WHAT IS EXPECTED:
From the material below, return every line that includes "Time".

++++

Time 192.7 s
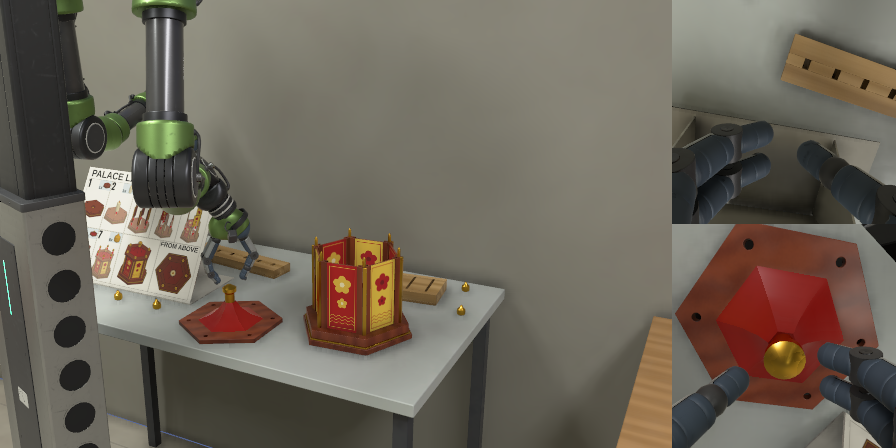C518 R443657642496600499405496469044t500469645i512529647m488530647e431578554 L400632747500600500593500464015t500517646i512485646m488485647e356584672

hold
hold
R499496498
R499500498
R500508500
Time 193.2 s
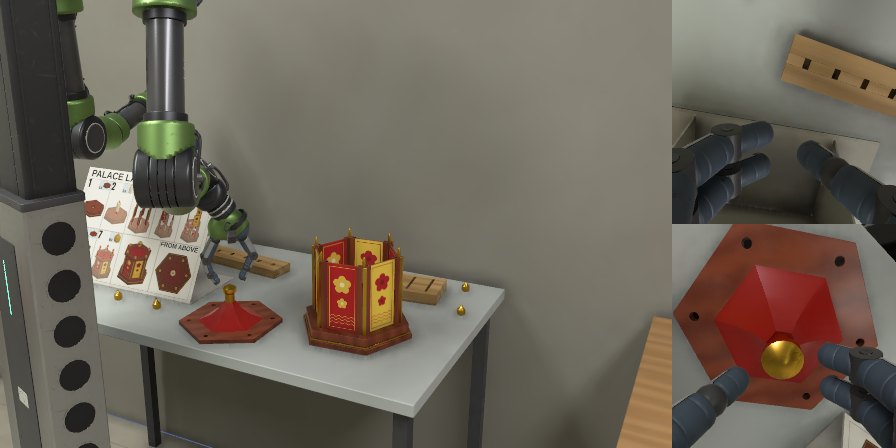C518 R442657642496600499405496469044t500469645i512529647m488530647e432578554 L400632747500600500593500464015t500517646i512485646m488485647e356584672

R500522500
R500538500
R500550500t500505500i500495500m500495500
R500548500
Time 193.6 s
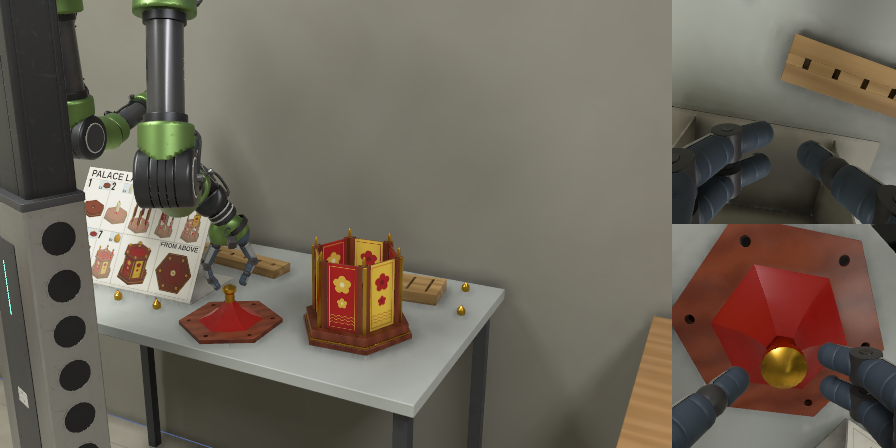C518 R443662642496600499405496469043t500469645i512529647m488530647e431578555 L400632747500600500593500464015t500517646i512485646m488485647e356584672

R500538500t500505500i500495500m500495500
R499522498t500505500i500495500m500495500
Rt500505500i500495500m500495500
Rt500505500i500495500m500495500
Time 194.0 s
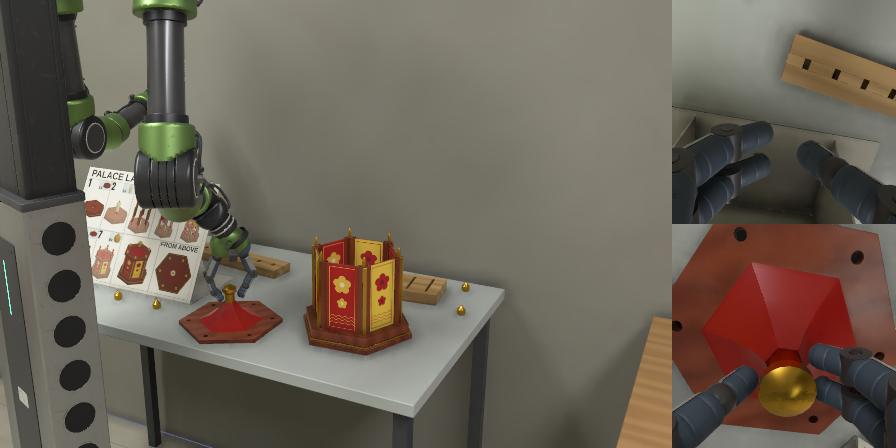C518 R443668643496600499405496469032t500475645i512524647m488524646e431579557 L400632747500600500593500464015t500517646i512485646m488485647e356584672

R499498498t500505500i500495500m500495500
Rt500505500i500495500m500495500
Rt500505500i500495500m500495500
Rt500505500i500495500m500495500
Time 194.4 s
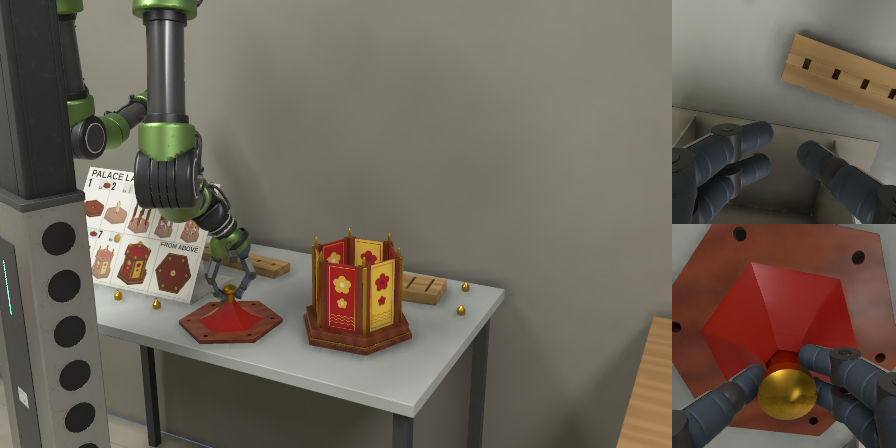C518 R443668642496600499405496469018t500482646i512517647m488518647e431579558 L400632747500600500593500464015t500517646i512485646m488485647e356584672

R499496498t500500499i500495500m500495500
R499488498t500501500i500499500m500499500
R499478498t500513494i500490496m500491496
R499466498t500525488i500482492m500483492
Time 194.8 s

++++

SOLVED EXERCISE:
Time 192.7 s
Time 193.2 s
Time 193.6 s
Time 194.0 s
Time 194.4 s
Time 194.8 s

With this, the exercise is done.